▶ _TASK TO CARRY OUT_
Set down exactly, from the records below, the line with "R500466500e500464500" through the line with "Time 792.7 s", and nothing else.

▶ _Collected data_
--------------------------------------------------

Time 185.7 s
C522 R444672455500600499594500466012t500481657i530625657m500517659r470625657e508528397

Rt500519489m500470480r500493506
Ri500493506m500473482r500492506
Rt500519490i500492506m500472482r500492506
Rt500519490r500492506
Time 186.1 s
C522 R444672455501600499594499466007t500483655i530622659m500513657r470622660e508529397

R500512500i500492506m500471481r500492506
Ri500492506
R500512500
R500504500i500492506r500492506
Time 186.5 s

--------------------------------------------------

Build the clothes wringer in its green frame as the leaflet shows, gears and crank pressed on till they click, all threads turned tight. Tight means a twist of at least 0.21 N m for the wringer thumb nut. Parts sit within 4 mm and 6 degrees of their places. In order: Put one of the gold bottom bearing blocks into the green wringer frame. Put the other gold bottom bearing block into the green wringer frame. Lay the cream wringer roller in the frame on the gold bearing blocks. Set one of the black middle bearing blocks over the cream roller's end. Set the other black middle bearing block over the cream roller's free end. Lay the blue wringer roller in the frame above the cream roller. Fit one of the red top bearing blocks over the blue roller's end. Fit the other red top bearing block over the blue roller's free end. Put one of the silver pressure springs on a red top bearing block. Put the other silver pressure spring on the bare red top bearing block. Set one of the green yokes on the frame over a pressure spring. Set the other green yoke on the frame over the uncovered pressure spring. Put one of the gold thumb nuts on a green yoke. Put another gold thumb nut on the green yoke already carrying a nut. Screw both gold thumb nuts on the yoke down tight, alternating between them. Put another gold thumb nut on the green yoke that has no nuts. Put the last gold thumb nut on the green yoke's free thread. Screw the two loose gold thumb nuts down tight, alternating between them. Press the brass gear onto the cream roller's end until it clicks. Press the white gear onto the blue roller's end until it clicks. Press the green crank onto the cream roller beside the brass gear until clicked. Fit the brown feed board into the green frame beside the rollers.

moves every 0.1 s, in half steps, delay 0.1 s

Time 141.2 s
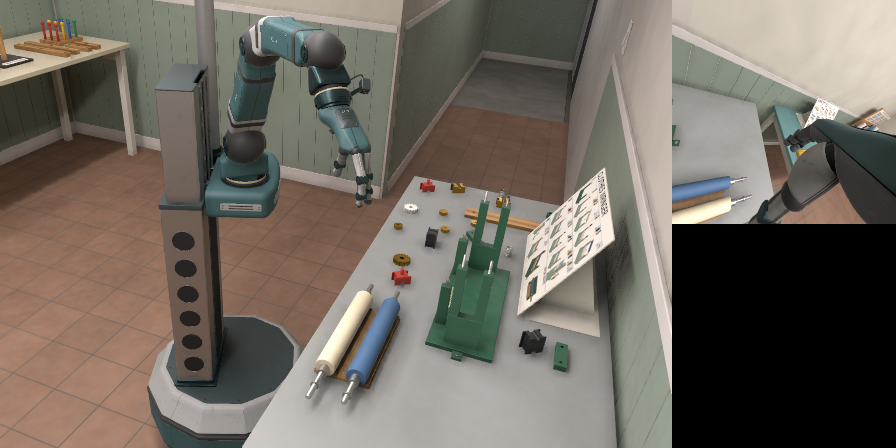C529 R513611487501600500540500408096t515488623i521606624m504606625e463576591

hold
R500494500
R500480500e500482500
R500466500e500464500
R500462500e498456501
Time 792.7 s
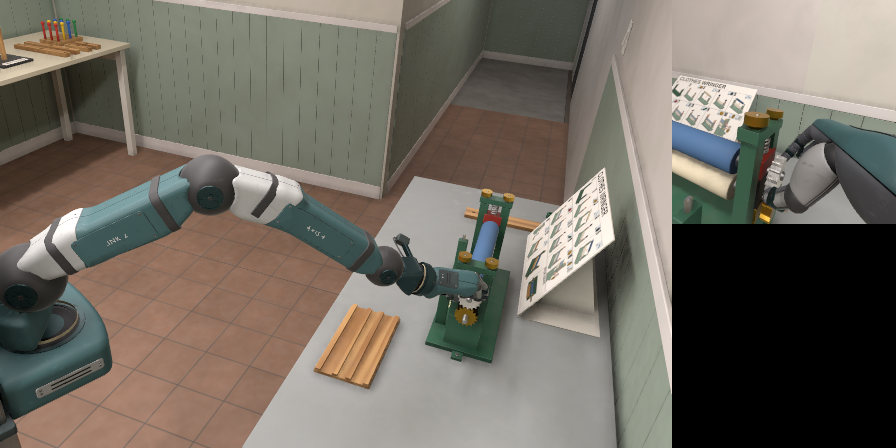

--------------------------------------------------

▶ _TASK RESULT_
R500466500e500464500
R500462500e498456501
Time 792.7 s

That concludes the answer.